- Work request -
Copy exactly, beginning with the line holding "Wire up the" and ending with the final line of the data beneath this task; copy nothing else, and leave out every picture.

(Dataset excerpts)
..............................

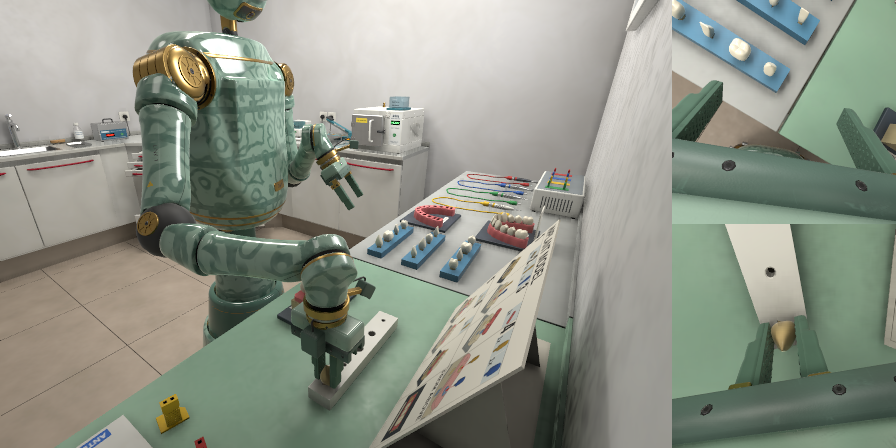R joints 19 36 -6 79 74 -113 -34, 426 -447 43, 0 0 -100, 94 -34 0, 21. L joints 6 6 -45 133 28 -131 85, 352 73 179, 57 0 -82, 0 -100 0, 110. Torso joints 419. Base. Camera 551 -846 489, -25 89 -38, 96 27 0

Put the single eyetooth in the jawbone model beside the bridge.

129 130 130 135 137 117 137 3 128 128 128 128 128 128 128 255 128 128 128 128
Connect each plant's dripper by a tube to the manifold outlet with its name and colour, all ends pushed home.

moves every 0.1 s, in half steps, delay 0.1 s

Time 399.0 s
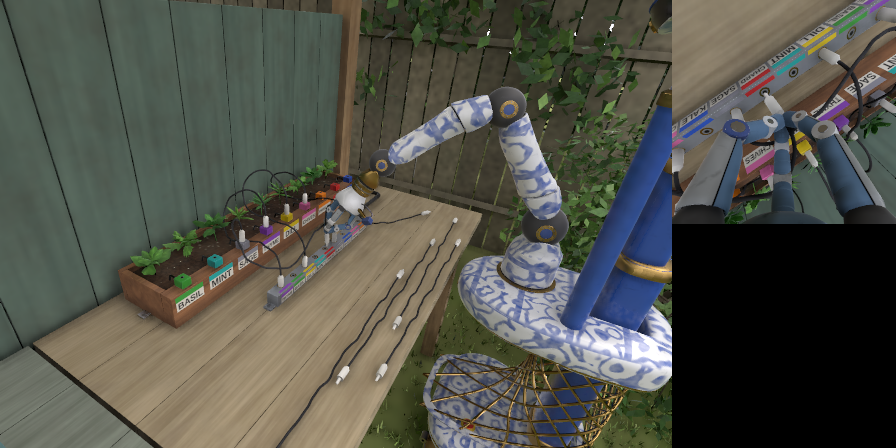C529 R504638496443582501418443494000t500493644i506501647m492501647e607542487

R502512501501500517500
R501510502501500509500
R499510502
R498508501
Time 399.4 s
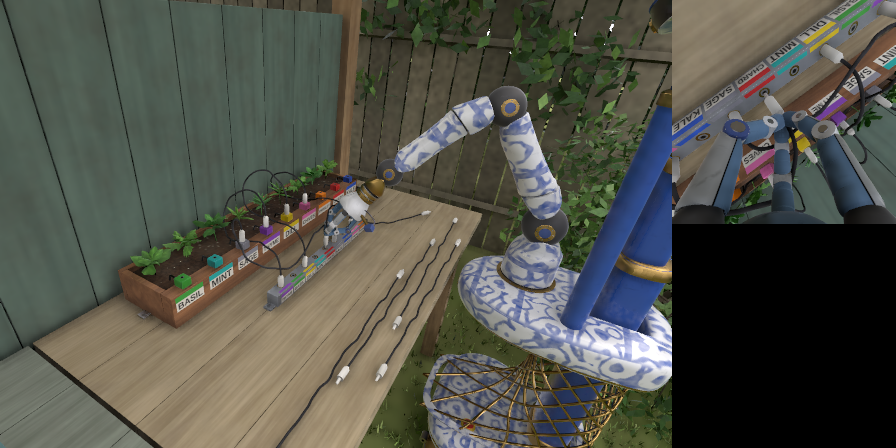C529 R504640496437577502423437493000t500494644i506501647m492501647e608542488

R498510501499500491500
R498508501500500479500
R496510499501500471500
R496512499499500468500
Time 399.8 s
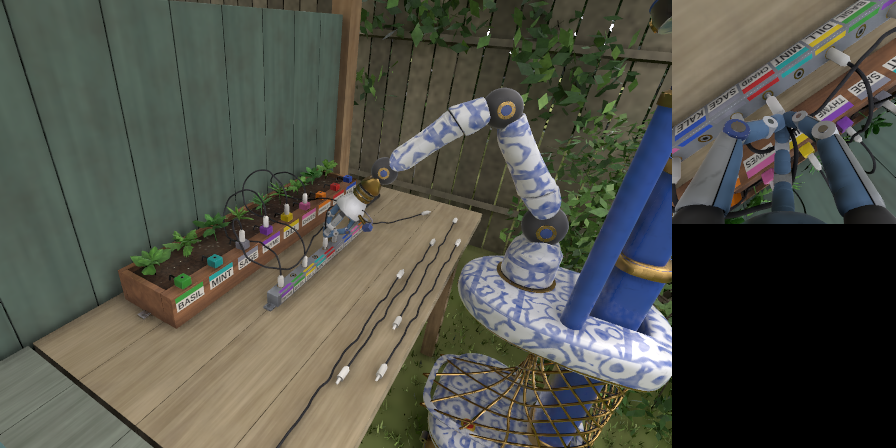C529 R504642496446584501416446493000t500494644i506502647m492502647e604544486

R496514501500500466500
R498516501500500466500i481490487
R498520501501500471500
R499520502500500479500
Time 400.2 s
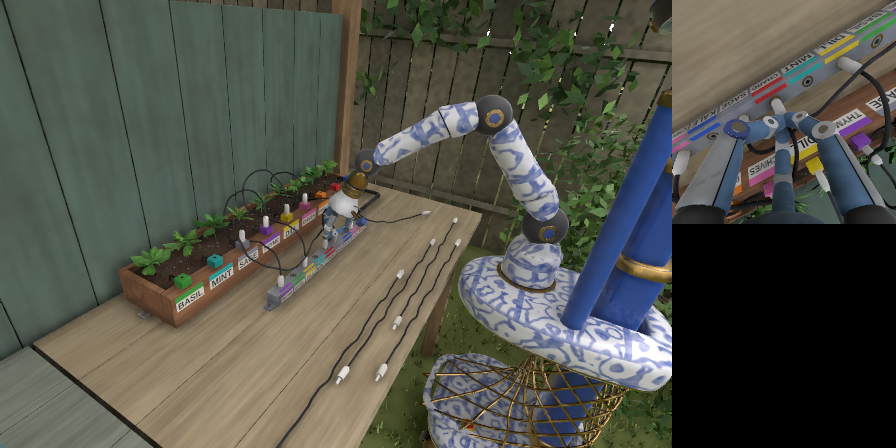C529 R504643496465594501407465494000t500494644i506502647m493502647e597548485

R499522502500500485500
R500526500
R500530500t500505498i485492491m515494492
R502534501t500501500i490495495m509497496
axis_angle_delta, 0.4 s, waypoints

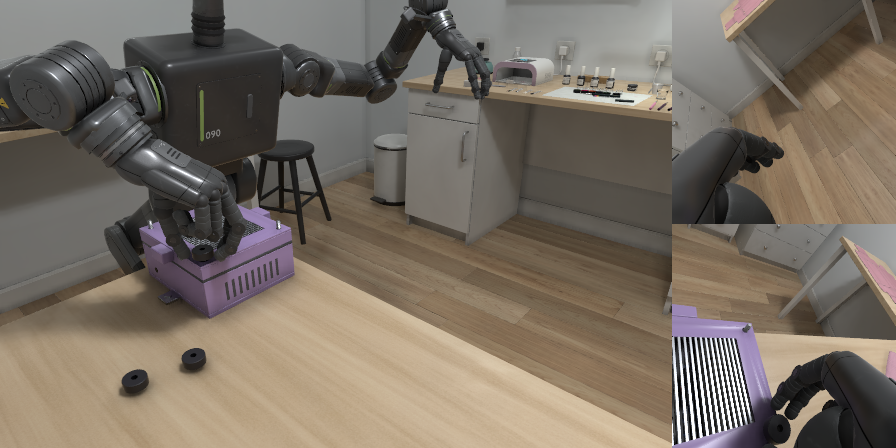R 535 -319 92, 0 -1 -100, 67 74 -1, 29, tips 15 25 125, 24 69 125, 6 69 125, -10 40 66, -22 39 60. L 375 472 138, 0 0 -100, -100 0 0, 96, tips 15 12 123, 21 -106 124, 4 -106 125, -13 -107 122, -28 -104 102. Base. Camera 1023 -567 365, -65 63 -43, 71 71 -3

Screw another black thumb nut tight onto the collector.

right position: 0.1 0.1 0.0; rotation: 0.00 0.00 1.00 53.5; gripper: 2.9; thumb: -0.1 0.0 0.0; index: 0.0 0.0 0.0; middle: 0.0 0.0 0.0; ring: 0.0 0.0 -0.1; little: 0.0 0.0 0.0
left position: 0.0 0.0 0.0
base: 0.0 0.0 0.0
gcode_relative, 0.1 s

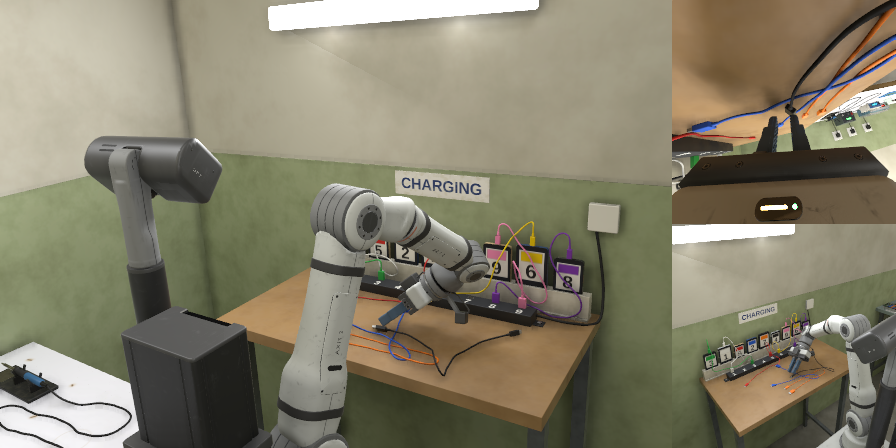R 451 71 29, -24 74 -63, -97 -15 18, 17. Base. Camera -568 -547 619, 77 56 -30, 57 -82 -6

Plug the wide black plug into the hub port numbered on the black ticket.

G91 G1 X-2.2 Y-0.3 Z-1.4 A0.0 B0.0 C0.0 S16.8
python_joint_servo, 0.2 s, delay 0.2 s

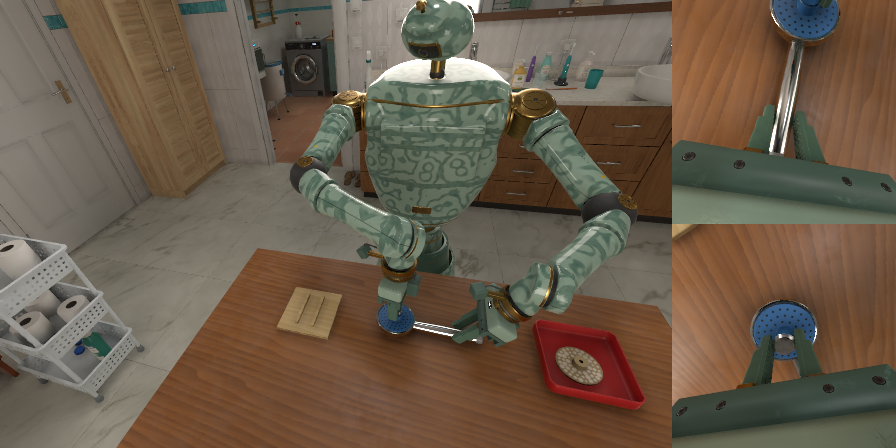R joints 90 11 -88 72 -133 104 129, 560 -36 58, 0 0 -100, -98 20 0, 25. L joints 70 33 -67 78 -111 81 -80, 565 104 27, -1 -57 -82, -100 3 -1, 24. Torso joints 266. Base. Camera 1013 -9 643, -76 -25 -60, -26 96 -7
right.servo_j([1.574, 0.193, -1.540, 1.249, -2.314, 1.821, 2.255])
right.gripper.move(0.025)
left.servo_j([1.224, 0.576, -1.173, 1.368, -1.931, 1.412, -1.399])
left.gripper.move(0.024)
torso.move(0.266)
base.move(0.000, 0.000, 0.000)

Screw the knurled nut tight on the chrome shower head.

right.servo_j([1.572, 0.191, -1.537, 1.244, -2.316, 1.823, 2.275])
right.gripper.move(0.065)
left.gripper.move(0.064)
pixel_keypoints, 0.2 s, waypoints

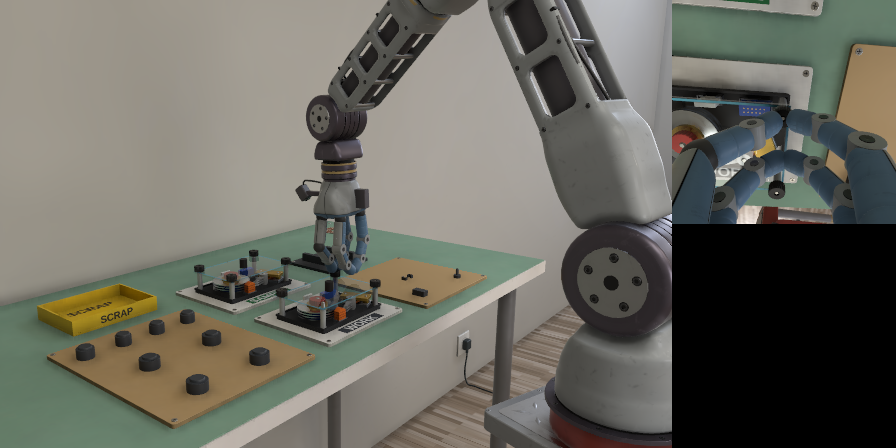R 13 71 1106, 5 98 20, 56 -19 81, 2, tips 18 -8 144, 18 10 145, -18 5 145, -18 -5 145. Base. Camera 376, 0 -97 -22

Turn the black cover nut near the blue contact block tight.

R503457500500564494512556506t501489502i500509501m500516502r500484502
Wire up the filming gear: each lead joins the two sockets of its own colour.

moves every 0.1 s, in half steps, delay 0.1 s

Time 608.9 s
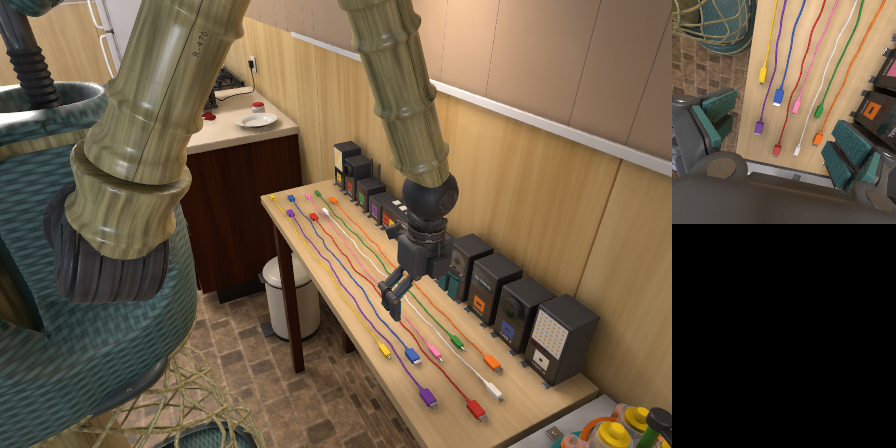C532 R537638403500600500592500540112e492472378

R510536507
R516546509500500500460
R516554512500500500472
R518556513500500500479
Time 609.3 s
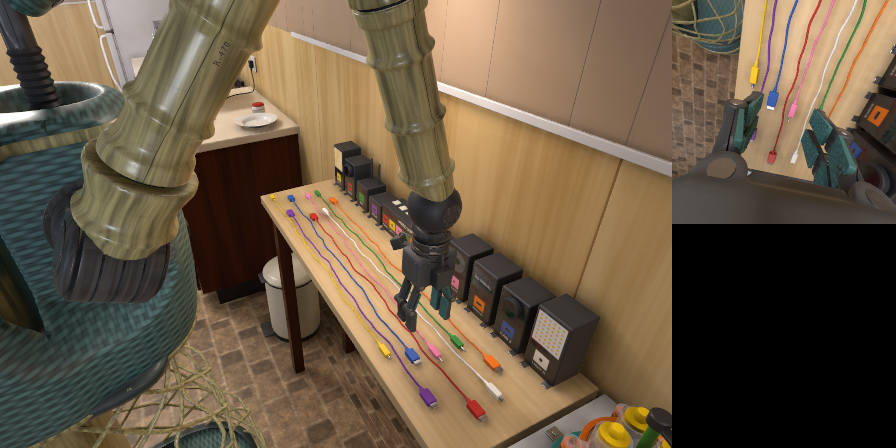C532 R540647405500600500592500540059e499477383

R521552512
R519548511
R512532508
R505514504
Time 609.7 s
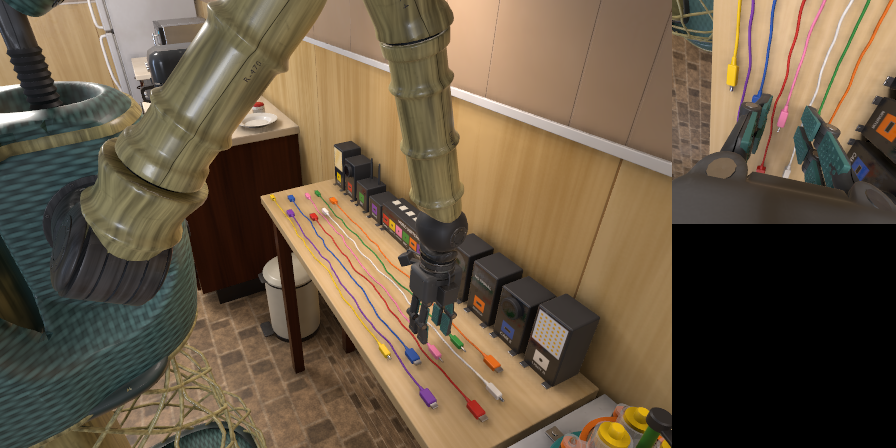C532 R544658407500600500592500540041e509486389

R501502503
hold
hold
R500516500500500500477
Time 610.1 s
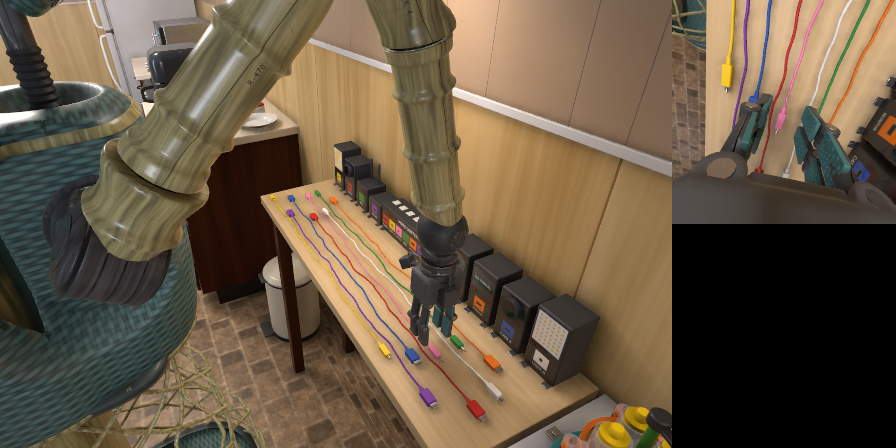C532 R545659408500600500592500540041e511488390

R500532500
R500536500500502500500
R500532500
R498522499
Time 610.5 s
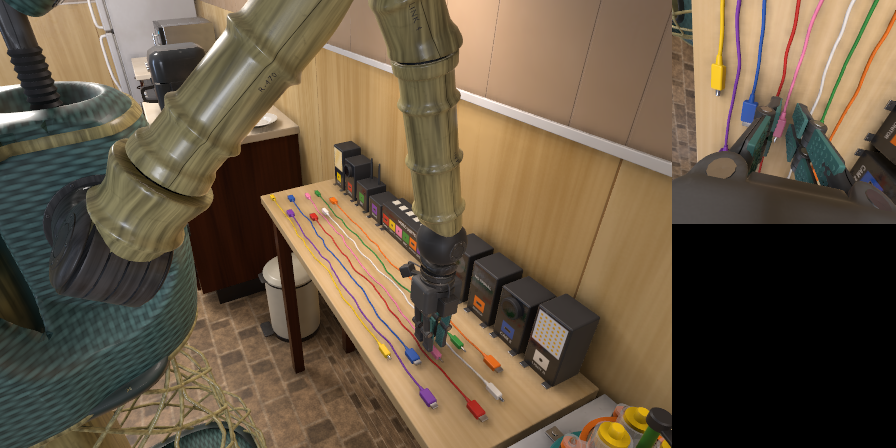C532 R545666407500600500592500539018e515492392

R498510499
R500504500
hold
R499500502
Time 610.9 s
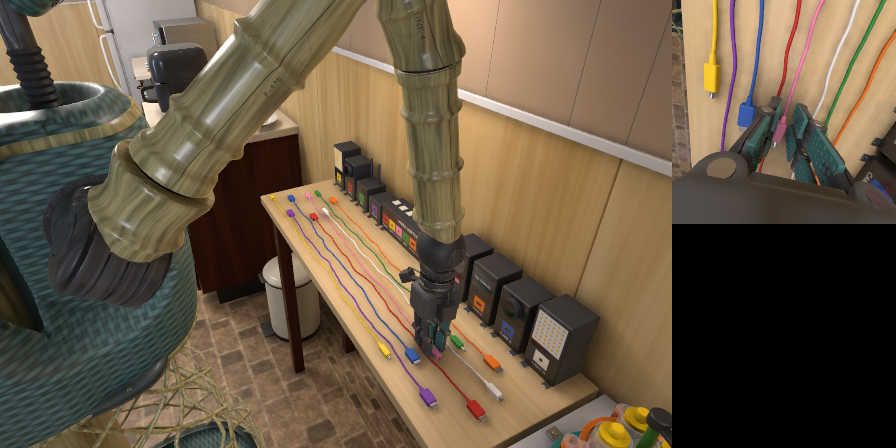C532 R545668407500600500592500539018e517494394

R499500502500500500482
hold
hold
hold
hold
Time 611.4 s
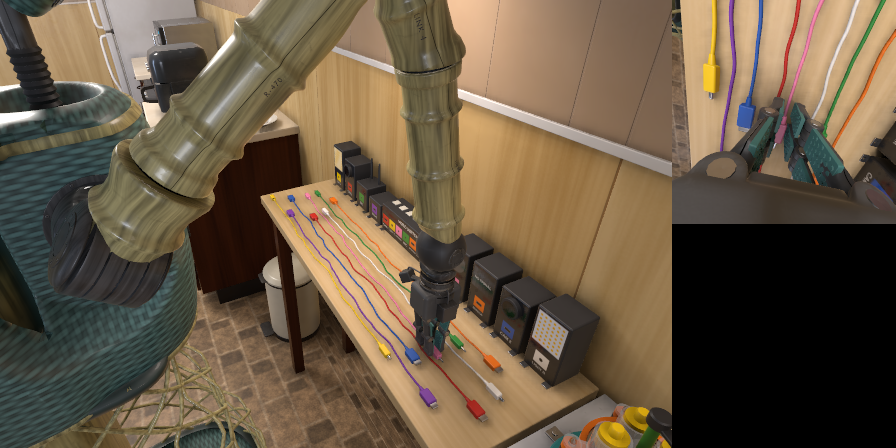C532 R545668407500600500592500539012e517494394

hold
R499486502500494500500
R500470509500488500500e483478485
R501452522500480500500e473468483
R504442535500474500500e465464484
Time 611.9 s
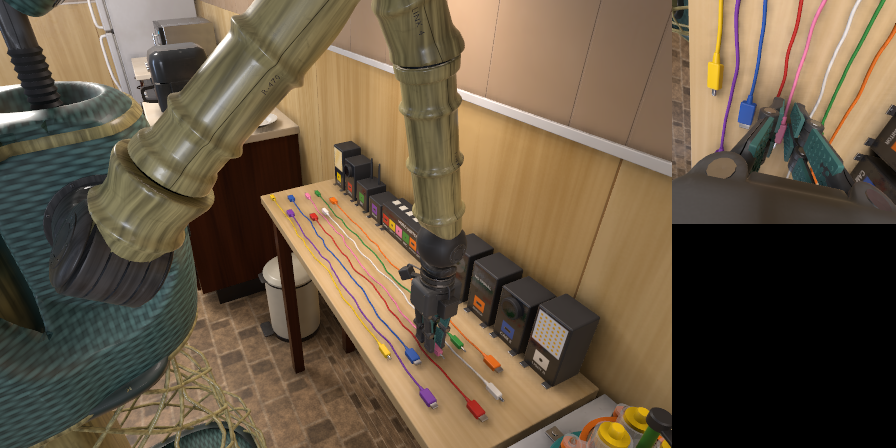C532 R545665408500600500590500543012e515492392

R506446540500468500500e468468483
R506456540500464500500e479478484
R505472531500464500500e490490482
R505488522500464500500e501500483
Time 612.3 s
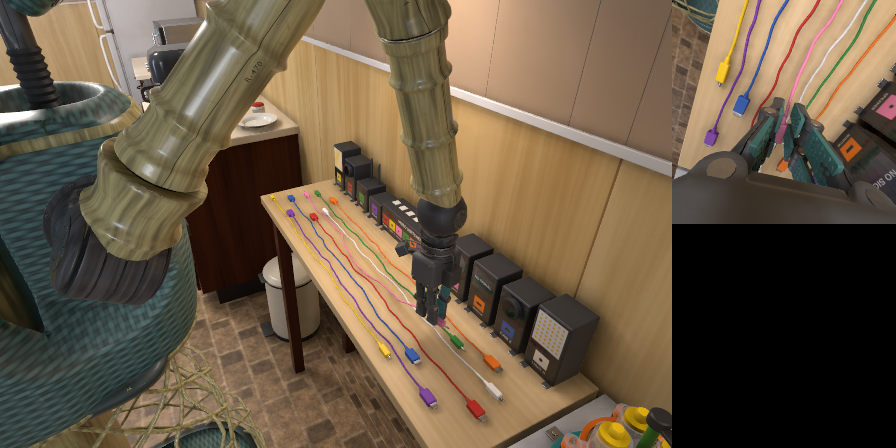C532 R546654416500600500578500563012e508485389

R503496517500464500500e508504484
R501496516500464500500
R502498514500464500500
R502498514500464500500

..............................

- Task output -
Wire up the filming gear: each lead joins the two sockets of its own colour.

moves every 0.1 s, in half steps, delay 0.1 s

Time 608.9 s
C532 R537638403500600500592500540112e492472378

R510536507
R516546509500500500460
R516554512500500500472
R518556513500500500479
Time 609.3 s
C532 R540647405500600500592500540059e499477383

R521552512
R519548511
R512532508
R505514504
Time 609.7 s
C532 R544658407500600500592500540041e509486389

R501502503
hold
hold
R500516500500500500477
Time 610.1 s
C532 R545659408500600500592500540041e511488390

R500532500
R500536500500502500500
R500532500
R498522499
Time 610.5 s
C532 R545666407500600500592500539018e515492392

R498510499
R500504500
hold
R499500502
Time 610.9 s
C532 R545668407500600500592500539018e517494394

R499500502500500500482
hold
hold
hold
hold
Time 611.4 s
C532 R545668407500600500592500539012e517494394

hold
R499486502500494500500
R500470509500488500500e483478485
R501452522500480500500e473468483
R504442535500474500500e465464484
Time 611.9 s
C532 R545665408500600500590500543012e515492392

R506446540500468500500e468468483
R506456540500464500500e479478484
R505472531500464500500e490490482
R505488522500464500500e501500483
Time 612.3 s
C532 R546654416500600500578500563012e508485389

R503496517500464500500e508504484
R501496516500464500500
R502498514500464500500
R502498514500464500500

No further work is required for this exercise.